Artículo publicado en "La Opinión de Tenerife" el 17 de abril de 2013
Esta semana he revivido la experiencia. El mismo tanatorio. La misma sala. La misma desolación. Esa sensación de orfandad que tan bien conozco. El llanto. El frío. El cansancio. El vacío. La nada.
Hasta ahora no había sido capaz de escribir una sola línea sobre la muerte de mi madre, a pesar de que partió de mi lado hace casi una década. Pero cuando estreché entre mis brazos a otras hijas de otra madre como la mía, el mismo tanatorio, la misma sala, la misma desolación, supe que lo haría.
De pronto, me visualicé frente a aquel féretro de antaño, un crucifijo como único testigo, agotada pero serena, contemplando a aquella dama rodeada de centros de flores que palidecían ante su belleza y su elegancia, aun después de muerta. En su rostro, la serenidad que reflejaba su entrega total por la familia, la satisfacción del deber cumplido, la capacidad de distinguir entre lo esencial y lo accesorio, la certeza de haber amado sin reservas. En mis oídos, el eco de su voz ya muda, regalándome infinidad de sabios consejos que me siguen acompañando todos los días de mi vida.

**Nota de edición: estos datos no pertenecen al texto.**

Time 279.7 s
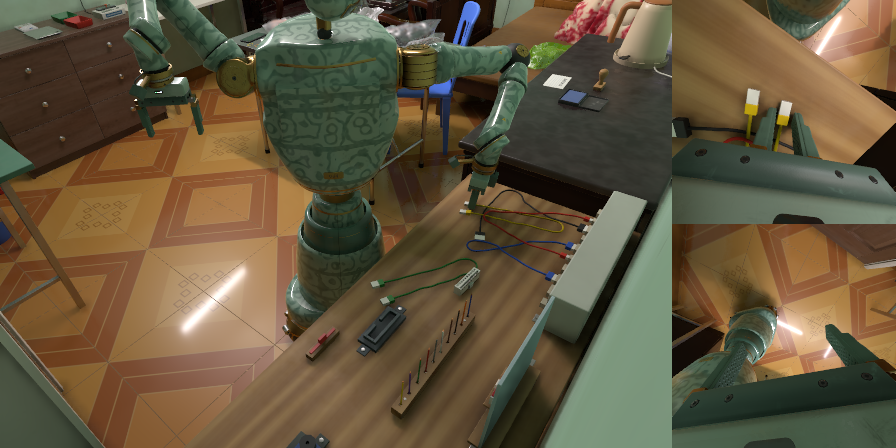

Supe que lo haría por ella y por tantas otras de sus congéneres anónimas, símbolos de una generación de posguerra estigmatizada por la falta de oportunidades. Hijas, hermanas, esposas, madres, abuelas, tías y amigas cuya trayectoria vital ausente de reproches merece ser contada. Esas mujeres que se han ido de este mundo dejándonos su experiencia como legado y su ejemplo como la herencia más preciada. Piedras angulares de un pasado necesario para el presente de los suyos y para el futuro de los nuestros.

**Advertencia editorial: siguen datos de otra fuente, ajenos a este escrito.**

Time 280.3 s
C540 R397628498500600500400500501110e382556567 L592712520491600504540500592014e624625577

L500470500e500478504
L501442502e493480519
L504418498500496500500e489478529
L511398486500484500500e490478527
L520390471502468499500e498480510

Y supe que lo haría porque el amor no entiende de distancia ni de tiempo, porque mi deuda para con ella es infinita y porque sin su luz no sería ni sombra de lo que soy.
Se dice que no existe mayor dolor que enterrar a un hijo. Mirando a los míos de reojo mientras escribo estas líneas, estoy plenamente convencida de que así es. Se dice, asimismo, que separarnos definitivamente del ser que nos dio la vida equivale a cortar de un tajo ese cordón umbilical de carne y de metáfora que nos ha unido a sus entrañas desde el origen. Pero, en esta ocasión, no me mueve el convencimiento, sino la total seguridad que avala a quien ya ha pasado por ese trance.
Por ello, comparto al cien por cien la visión de la periodista y escritora Rosa Montero en su última obra “La ridícula idea de no volver a verte” cuando afirma que «sólo en los nacimientos y en las muertes se sale uno del tiempo. La Tierra detiene su rotación y las trivialidades en las que malgastamos las horas caen sobre el suelo como polvo de purpurina». Nunca un título dio en el clavo tan certeramente, porque la necesidad cada vez más imperiosa de su presencia se estrella contra la ridícula idea de no volver a verlas más que en sueños.